Реализация подобной стратегии была бы невозможна, без плотного сотрудничества между государством и крупным финансовым бизнесом. И это сотрудничество действительно было, правда, по словам Стиглица, оно носило неявный характер: Федеральный резерв и Минфин фактически поощряли банки действовать все более безрассудно и поэтому эти финансовые институты знали, что если у них возникнет проблема, то, скорее всего они будут спасены. (Финансовые рынки назвали такую политику «путом Гринспена-Бернанке»){1395}. Правительство фактически стало неявным страховщиком огромных убытков{1396}. И финансовые компании пускались во все более рискованные авантюры. О величине риска достаточно наглядно говорит соотношение величины заемных и собственных средств в крупнейших инвестиционных компаниях Уолл-стрит, которое к 2007 г. выросло до 30:1 и даже 40:1. Для банкротства любой из этих компаний требовалось лишь небольшое снижение стоимости их активов{1397}.
Впрочем, правительство и не собиралось в одиночку отдуваться за результаты своей деятельности, часть ноши оно заранее перенесло на конечных потребителей своей политики т.е. получателей кредитов. По отношению к последним правительство придерживалось прямо противоположной политики, чем к банкам: в то время как требования к финансовым институтам все более снижались, требования к заемщикам наоборот постоянно ужесточались.

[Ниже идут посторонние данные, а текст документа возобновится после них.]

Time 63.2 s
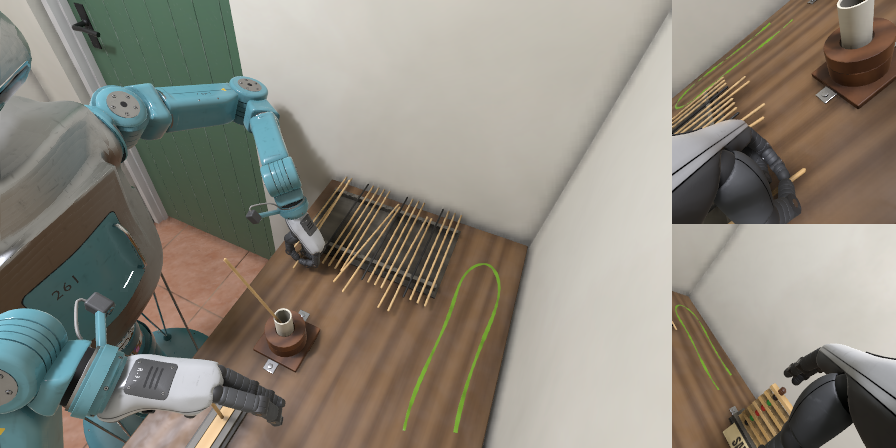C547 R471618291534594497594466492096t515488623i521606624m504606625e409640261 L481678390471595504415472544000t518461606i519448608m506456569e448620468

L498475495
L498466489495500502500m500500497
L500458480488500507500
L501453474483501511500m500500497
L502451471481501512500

Примером может служить принятый в апреле 2005 г. «Закон о предотвращении злоупотреблений банкротством и о защите прав потребителей». Новый закон поощрял кредиторов выдавать кредиты на все более плохих условиях и одновременно позволял налагать арест на четверть заработной платы заемщика, просрочившим погашение кредита (до этого закон о банкротстве не имел права регресса, т.е. гарантировался только недвижимостью, под которую брался кредит). Администрация Обамы хотела отменить этот закон в 2005 г. но банки выступили против и добились успеха{1398}.
Конечным получателем всех выгод от политики дерегулирования и либерализации финансовых рынков оказался финансовый сектор, на который в 2007 г. пришелся 41% прибыли всего корпоративного сектора{1399}.
Сверхвысокая прибыль, получаемая в финансовом секторе, достигалась за счет принесения в жертву процветания и эффективности остальной экономики. Например, в 2007 г. Американское общество инженеров-строителей заявило, что США настолько мало заботятся об общественной инфраструктуре — дорогах, мостах, школах, дамбах, — что потребуется потратить более полутора триллионов долларов в течение пяти лет, чтобы вернуть все это в нормальное состояние. Однако расходы подобного рода продолжали сокращать{1401}. Стиглица же в этой связи особенно беспокоило то, что «деятельность финансового сектора привела к растрате самого редкого нашего ресурса — человеческих талантов. Я видел, что слишком много наших лучших студентов после получения диплома шли в финансовую отрасль. Они не могли сопротивляться притяжению предлагавшегося там огромного вознаграждения»{1402}.
ЭРЗАЦ-КАПИТАЛИЗМ
…приватизация доходов и социализация убытков.
Когда «пузырь недвижимости» лопнул, крупнейшие американские инвестиционные и финансовые институты Fannie Мае и Freddie Mac, Bear Stearns, AIG, Morgan Stanley, Citigroup, Goldman Sachs, Solomon Brothers и т.п. оказались на грани банкротства. По словам одного из героев М. Льюиса, «инвестиционные банки оказались не просто в дерьме — они вымерли как мамонты»{1404}. Воротилы финансового бизнеса бросились за спасением к тому, от вмешательства кого они раньше всячески открещивались, — к государству.
По словам успешного инвестиционного брокера непосредственного участника событий, героя книги М. Льюиса, «фирмы с Уолл-стрит презрительно отмахивавшиеся от правительственного регулирования в хорошие времена, стали умолять правительство о помощи, как только атмосфера накалилась.